Our OSU Capstone journey into machine learning.
James Ramsaran | Daniel Fontenot | Trevor Phillips
Hello! This term, our team of enthusiastic student developers is venturing into machine learning (ML) for the first time. This blog will serve as a brief summary of the significant moments in our efforts and seek to be a resource for future students.
Let’s cut to the chase. Here’s what we had accomplished prior to our training efforts:
- Initial prototype our breakout clone built in Unity. We based our prototype (right) off of the 1976 Atari version (left).
- Installation of the ml-agents toolkit via the GitHub repo (https://github.com/Unity-Technologies/ml-agents/blob/develop/docs/Installation.md). Warning: This is currently (as of July, 2024) a major pain still on an ARM-based Mac M1 setup. Lots of troubleshooting required.

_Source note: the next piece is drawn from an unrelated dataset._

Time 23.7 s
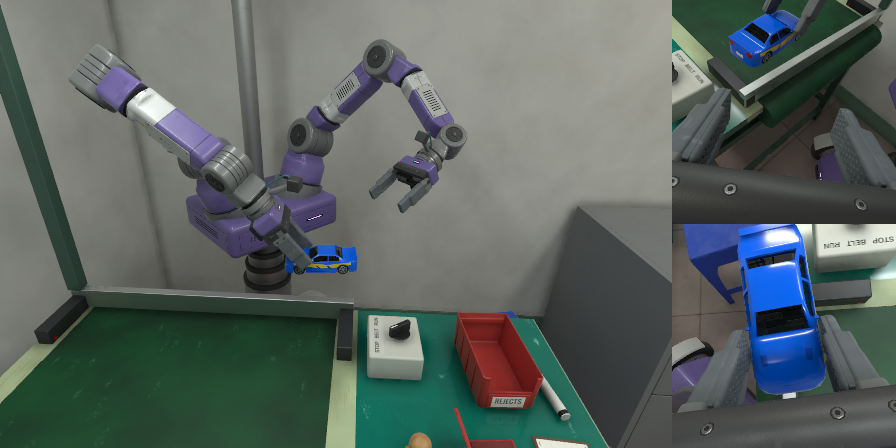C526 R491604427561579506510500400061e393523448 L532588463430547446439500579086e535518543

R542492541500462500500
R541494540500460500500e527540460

With these preparations in place, we set about constructing our first agent script for the paddle. To newcomers: while it might seem overwhelming at first the basic functionality of an agent script can be divided into three categories:
- Observations
- Actions
- Rewards/Penalties
Let’s look at each briefly.
Observations: Observations represent the data that the agent will track during the course of training. For our first training runs we are collecting three observations:
- The angle between the paddle and ball.
- The position of the ball.
- The position of the paddle.
// Relevant observations for agent.
public override void CollectObservations(VectorSensor sensor)
{
sensor.AddObservation(PaddleBallAngle());
sensor.AddObservation(ball.transform.position);
sensor.AddObservation(paddle.transform.position);
}
Actions: Actions represent what the agent is able to do within the environment. For instance, a car agent might be able to accelerate and decelerate. Our paddle agent has three potential actions. The ML agents trainer of course doesn’t control these actions directly. It simply produces an integer for each decision:
- 0 = Stay still
- 1 = Move left
- 2 = Move right
We must then connect that integer to a meaningful action via code. In our model this is accomplished by accessing the paddle script.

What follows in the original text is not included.